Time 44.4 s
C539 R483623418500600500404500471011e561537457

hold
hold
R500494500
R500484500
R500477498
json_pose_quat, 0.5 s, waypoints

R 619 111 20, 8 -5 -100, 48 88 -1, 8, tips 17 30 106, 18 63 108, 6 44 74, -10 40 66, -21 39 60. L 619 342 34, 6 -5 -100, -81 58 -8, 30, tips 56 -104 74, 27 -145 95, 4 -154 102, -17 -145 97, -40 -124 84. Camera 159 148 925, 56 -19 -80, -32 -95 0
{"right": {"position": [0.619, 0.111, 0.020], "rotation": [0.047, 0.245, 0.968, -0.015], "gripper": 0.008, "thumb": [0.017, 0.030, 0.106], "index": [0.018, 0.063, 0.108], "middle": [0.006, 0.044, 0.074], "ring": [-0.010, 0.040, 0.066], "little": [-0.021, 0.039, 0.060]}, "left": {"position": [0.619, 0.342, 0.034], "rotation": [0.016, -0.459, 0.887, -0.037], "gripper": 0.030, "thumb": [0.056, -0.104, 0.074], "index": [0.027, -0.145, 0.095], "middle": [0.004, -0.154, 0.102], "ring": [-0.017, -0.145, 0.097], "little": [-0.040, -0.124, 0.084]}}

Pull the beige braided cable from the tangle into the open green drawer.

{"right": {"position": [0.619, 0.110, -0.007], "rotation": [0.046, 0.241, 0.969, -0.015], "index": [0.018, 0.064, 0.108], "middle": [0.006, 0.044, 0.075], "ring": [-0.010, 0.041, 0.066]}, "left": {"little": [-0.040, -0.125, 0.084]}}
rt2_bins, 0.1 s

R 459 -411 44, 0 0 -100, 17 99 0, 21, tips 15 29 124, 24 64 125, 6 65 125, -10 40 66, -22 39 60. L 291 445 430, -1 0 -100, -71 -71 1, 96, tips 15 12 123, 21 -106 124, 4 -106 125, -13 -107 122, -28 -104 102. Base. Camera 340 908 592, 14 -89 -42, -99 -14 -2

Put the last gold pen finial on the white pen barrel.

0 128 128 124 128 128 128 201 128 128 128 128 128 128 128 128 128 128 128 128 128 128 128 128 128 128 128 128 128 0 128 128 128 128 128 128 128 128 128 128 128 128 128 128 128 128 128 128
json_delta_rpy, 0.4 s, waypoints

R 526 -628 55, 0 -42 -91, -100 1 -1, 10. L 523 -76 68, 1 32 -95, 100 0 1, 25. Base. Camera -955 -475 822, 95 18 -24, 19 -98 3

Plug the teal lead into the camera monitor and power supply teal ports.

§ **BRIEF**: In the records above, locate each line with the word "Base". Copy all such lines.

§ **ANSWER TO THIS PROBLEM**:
R 459 -411 44, 0 0 -100, 17 99 0, 21, tips 15 29 124, 24 64 125, 6 65 125, -10 40 66, -22 39 60. L 291 445 430, -1 0 -100, -71 -71 1, 96, tips 15 12 123, 21 -106 124, 4 -106 125, -13 -107 122, -28 -104 102. Base. Camera 340 908 592, 14 -89 -42, -99 -14 -2
R 526 -628 55, 0 -42 -91, -100 1 -1, 10. L 523 -76 68, 1 32 -95, 100 0 1, 25. Base. Camera -955 -475 822, 95 18 -24, 19 -98 3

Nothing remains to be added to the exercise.